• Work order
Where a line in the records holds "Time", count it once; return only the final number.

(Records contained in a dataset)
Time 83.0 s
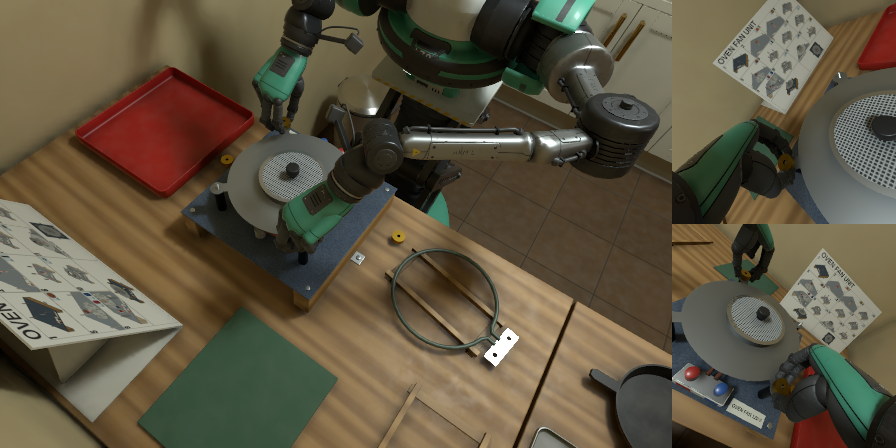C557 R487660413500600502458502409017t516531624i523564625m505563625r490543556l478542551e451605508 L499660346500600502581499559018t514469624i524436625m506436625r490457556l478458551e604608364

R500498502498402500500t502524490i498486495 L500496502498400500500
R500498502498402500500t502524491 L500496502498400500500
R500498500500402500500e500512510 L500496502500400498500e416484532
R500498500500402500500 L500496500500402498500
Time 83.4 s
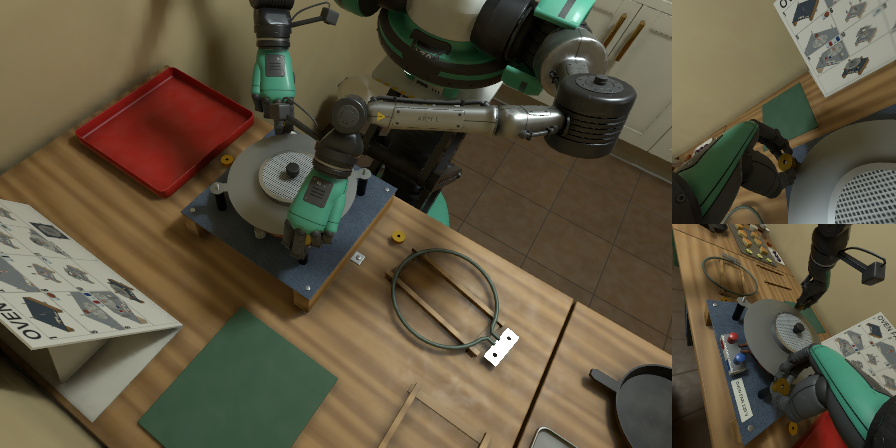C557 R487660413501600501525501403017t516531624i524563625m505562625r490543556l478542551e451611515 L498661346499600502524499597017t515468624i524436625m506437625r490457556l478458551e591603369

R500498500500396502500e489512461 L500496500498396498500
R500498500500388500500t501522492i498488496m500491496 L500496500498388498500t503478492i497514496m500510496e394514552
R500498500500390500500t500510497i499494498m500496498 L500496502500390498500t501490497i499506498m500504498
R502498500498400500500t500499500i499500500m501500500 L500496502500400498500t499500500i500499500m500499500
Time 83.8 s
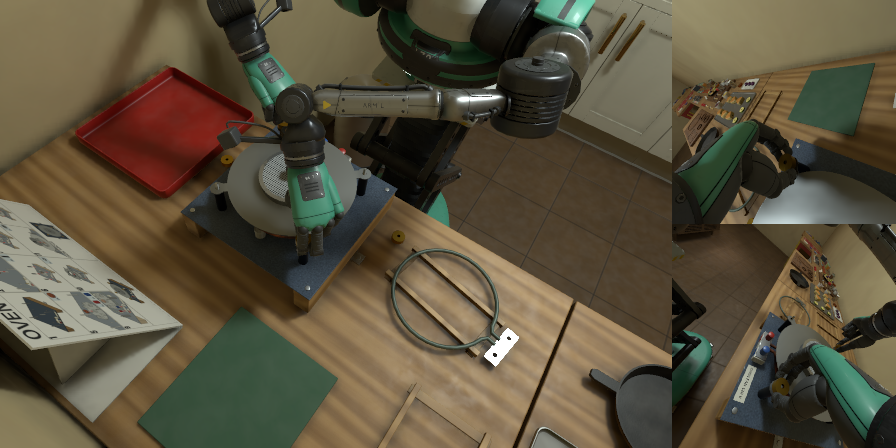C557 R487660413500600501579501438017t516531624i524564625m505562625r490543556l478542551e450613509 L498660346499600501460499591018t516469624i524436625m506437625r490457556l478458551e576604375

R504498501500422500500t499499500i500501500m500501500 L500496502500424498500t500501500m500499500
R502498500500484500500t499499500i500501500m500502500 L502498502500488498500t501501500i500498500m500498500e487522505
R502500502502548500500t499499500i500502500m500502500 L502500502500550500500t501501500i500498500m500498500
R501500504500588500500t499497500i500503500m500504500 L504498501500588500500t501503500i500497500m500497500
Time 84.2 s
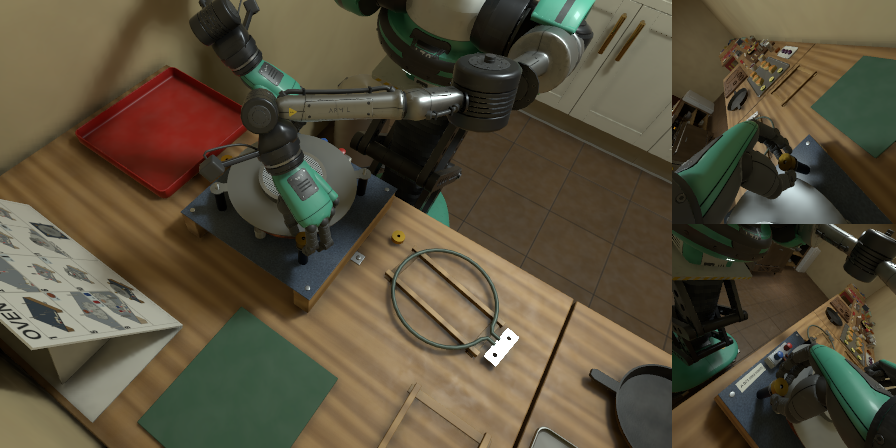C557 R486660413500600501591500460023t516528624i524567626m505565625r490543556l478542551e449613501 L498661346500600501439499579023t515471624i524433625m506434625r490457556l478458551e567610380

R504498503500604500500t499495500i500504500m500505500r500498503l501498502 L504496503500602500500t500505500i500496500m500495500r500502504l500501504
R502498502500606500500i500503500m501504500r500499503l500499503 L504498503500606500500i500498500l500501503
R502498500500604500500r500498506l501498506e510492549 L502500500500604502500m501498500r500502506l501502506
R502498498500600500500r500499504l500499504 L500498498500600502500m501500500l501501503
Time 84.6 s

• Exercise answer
5